Hilfreich war gewiss auch, dass sich unsere Mitarbeiterinnen und Mitarbeiter aus allen RE/init-Projekten, die etwas für junge Mütter anbieten, ausgetauscht haben. So konnten wir einen wöchentlich erscheinenden Newsletter speziell für TEP-Teilnehmende erstellen. Er enthält Informationen und Materialien zu Möglichkeiten der Notfallbetreuung bei Alleinerziehenden, aber auch zum Thema Entspannung wie etwa Achtsamkeitsübungen oder Yoga für Zuhause sowie Malübungen und Spielideen für Kinder. Darüber hinaus sind darin viele Tipps für den Alltag enthalten, bis hin zum Kochbuch mit einfachen Rezepten, das schon vor Corona-Zeiten eins unserer Projekte für schwer vermittelbare langzeitarbeitslose Jugendliche erstellt hatte. Von den Teilnehmenden haben wir dazu sehr viele positive Rückmeldungen bekommen.

Arbeit.NRW:

Wie gelingt Ihnen in kontaktreduzierten Zeiten die Ausbildungsplatzakquise, einem weiteren Ihrer Arbeitsfelder?

Mariethres van Bürk-Opahle:

Wir haben über Telefonate weiter nach Ausbildungsplätzen gesucht oder für deren Schaffung geworben. So hat eine junge Frau in der Corona-Zeit zwei Bewerbungsgespräche für eine Ausbildung als Rechtsanwaltsfachangestellte geführt, die Entscheidung steht noch aus.
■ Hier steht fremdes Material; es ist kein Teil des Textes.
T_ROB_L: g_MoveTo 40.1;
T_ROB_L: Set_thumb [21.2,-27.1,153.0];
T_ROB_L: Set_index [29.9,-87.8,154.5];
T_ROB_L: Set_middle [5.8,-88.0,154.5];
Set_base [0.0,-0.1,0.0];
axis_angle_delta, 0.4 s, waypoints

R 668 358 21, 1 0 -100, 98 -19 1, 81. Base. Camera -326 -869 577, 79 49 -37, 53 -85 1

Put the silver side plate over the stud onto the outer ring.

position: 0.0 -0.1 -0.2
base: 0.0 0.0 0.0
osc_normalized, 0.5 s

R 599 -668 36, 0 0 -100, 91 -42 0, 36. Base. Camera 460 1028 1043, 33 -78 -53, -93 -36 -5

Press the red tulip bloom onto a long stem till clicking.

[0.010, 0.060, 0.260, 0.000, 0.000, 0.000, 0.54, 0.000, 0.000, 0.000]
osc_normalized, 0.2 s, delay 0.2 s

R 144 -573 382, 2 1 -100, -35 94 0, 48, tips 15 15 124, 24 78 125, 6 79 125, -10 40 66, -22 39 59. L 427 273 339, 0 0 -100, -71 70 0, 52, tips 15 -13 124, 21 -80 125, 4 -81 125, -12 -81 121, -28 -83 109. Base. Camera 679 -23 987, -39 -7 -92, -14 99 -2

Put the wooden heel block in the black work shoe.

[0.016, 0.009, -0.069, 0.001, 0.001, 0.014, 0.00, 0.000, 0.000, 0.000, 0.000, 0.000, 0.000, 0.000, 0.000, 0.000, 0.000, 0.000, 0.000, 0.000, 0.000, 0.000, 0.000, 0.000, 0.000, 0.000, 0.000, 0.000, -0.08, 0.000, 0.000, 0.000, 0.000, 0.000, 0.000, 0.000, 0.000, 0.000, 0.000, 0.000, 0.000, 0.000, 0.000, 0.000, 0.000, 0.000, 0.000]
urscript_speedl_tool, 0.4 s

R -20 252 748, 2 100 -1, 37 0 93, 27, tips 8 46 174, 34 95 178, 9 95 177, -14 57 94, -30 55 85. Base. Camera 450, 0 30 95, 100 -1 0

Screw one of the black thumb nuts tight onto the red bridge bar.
Eine andere junge Frau aus Afghanistan hat im Lebensmittelhandel eine Arbeitsprobe erfolgreich absolviert und hat bereits eine mündliche Zusage für eine Ausbildung im Einzelhandel. Doch jetzt in Corona-Zeiten sind die Arbeitgeber mit Einstellungen zurückhaltend, sie warten erst die weitere Entwicklung ab. Hier ist unsere Aufgabe, am Ball zu bleiben, und die Kontakte zum Unternehmen nicht abreißen zu lassen.

Zudem zeigt sich für uns Träger im Programm „TEP“ eine besondere Herausforderung bei der Neubesetzung von Plätzen, wenn vormalige Teilnehmende einen Ausbildungsplatz gefunden haben. Persönliche Vorstellungsgespräche sind nicht möglich. Also haben wir mit einer Interessentin alle Formalien am Telefon geklärt. Immerhin drei neue Teilnehmerinnen konnten wir auf diese Weise auch in der Corona-Krise für das TEP-Projekt gewinnen. 

Arbeit.NRW:

Was meinen Sie: Welche besondere Kompetenz von Trägern wie RE/init ist in solchen Extremsituationen wie der jetzigen von besonderer Bedeutung?

Mariethres van Bürk-Opahle:

Ich glaube, weil wir so viele Projekte für die unterschiedlichsten Zielgruppen haben und entsprechend viele Mitarbeiterinnen und Mitarbeiter mit ganz unterschiedlichem Know-how, entsteht ein Schwarmwissen, das wir in Krisensituationen wie jetzt in der Corona-Zeit gezielt zusammenführen können, um ganz neue Ideen und kreative Lösungen zu entwickeln. Für Träger, die schon immer mit begrenzten finanziellen Ressourcen arbeiten müssen, ist Kreativität eine Überlebensstrategie.

Aber der Mehraufwand zahlt sich aus. So werden wir die Materialien, die von den Teilnehmenden zu Hause bearbeitet werden können, auch nach der Corona-Pandemie erstellen und nutzen. Etwa dann, wenn Kinder krank sind und die Mütter zu Hause bleiben müssen. Zudem werden wir künftig allen Teilnehmenden sagen können, welche Programme sie auf ihre Computer und Smartphones laden sollen, damit sie auch von zu Hause aus lernen können. Das ist sicher ein Mehrwert aus Corona-Zeiten, der sich auch mittelfristig positiv auf unsere Arbeit auswirkt.